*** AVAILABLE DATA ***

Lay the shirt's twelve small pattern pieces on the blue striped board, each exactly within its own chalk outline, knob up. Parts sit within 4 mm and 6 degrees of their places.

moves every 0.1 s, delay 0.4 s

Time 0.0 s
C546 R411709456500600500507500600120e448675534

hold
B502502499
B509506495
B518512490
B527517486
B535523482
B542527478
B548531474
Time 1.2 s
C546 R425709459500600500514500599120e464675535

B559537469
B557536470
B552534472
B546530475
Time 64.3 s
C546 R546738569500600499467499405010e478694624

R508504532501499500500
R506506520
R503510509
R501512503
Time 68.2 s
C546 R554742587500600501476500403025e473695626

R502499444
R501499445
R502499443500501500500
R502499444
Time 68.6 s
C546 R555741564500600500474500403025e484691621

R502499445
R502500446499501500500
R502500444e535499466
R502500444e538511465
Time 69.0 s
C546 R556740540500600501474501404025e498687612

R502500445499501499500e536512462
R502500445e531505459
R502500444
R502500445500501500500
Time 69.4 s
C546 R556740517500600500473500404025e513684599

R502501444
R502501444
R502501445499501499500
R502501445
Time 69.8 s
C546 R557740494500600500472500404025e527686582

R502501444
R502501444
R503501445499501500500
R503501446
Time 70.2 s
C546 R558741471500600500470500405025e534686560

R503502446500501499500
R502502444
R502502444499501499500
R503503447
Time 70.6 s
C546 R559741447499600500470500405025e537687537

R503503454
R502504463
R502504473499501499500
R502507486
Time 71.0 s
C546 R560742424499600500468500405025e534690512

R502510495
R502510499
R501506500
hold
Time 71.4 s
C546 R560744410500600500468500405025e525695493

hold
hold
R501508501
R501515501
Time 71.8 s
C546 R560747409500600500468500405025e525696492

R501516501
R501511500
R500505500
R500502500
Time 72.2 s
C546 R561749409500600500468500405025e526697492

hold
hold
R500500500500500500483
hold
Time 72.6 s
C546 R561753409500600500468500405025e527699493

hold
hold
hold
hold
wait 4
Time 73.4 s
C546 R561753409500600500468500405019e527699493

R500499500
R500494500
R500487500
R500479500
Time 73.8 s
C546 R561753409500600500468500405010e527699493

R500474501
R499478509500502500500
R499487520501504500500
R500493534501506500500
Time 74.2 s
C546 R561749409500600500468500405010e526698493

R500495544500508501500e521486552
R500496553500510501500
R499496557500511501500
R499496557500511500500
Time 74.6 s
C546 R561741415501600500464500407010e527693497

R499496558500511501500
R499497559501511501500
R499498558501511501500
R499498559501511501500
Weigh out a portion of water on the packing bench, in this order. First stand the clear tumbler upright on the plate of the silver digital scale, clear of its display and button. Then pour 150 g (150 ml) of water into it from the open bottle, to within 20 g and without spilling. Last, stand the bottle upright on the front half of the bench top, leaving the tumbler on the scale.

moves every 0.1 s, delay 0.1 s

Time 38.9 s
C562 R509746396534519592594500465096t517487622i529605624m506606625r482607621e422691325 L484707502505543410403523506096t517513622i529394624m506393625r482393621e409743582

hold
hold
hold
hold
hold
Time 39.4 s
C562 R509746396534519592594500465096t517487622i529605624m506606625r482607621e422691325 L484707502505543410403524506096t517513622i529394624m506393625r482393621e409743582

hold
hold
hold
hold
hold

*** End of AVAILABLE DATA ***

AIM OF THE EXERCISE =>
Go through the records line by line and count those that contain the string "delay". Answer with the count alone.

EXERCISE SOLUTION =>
2